I'm not too experienced with multithreaded programming, but I've come up with the following and I'm wondering whether there are any obvious problems I've overlooked in my naivety.
I have a resource (in my case a drawing surface) that can only safely be used by one thread at a time. To enforce this, I have the following pair of classes:
template <typename Surface>
class lockable
{
public:
template <typename... Args, typename = /* is_constructible constraint*/>
lockable(Args&&... args)
: surface_(std::forward<Args>(args)...)
{}
locked_surface<Surface> lock()
{
return locked_surface<Surface>{*this};
}
private:
Surface surface_;
// Heap-allocate the mutex to allow the class to be moveable
std::unique_ptr<std::mutex> mutex_ = std::make_unique<std::mutex>();
friend class locked_surface<Surface>;
};
template <typename Surface>
class locked_surface
{
public:
// Construct wrapper, obtaining lock
explicit locked_surface(lockable<Surface>& lockable_)

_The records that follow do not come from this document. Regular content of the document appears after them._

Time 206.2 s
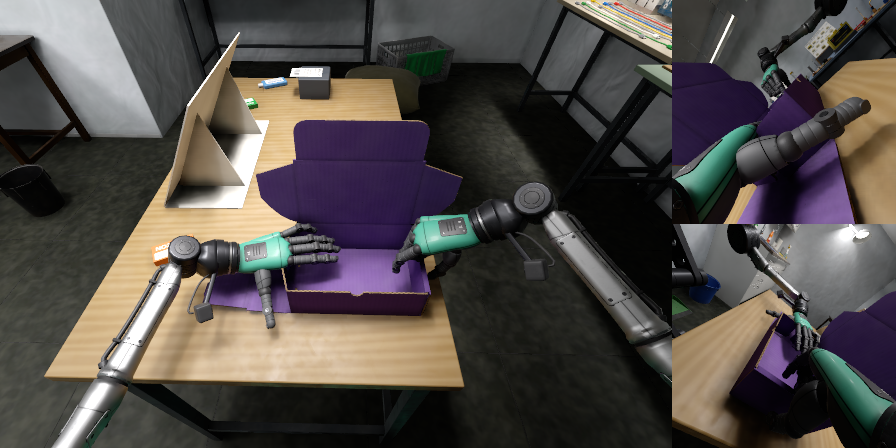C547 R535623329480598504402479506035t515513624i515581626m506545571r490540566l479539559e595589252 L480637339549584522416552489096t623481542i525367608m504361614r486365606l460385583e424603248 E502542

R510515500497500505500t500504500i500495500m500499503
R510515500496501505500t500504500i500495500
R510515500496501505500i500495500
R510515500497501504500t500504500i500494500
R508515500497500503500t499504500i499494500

: surface_(lockable_.surface_),
lock_(*lockable_.mutex_)
{}
// Wrap the Surface API
void move_to(point2f p) { surface_.move_to(p); }
void line_to(point2f p) { surface_.line_to(p); }
/* Other Surface API functions... */
private:
Surface& surface_;
std::unique_lock<std::mutex> lock_;
};
The idea is that you wrap a surface up in a lockable<>
, and then call the lock()
member function to obtain exclusive access to something which implements the Surface
API, and forwards all its calls to the real surface. The duration of the lock is controlled by the lifetime of the returned wrapper using RAII. For example:
lockable<cairo_pixmap_surface> ls{/*args...*/};
auto draw_shape = [&ls] (auto&& shape) {
auto surface = ls.lock(); // blocks until surface is available
shape.draw(surface); // lock is released even if shape.draw() throws
};
std::thread t1(draw_shape, triangle{});
std::thread t2(draw_shape, circle{});
t1.join();
t2.join();
This seems like a simple, elegant and C++-y solution to the problem. It works well in my tests, but testing multithreaded stuff is tricky: things happen in real life that are hard to simulate. Like I said, I'm a bit of a novice when it comes to multithreading in general so I'd appreciate any advice, specifically:
- Are there any obvious problems with the above that I've overlooked?
- Is this RAII-controlled locking wrapper idea a common pattern? If so, are there any good links to read up on it?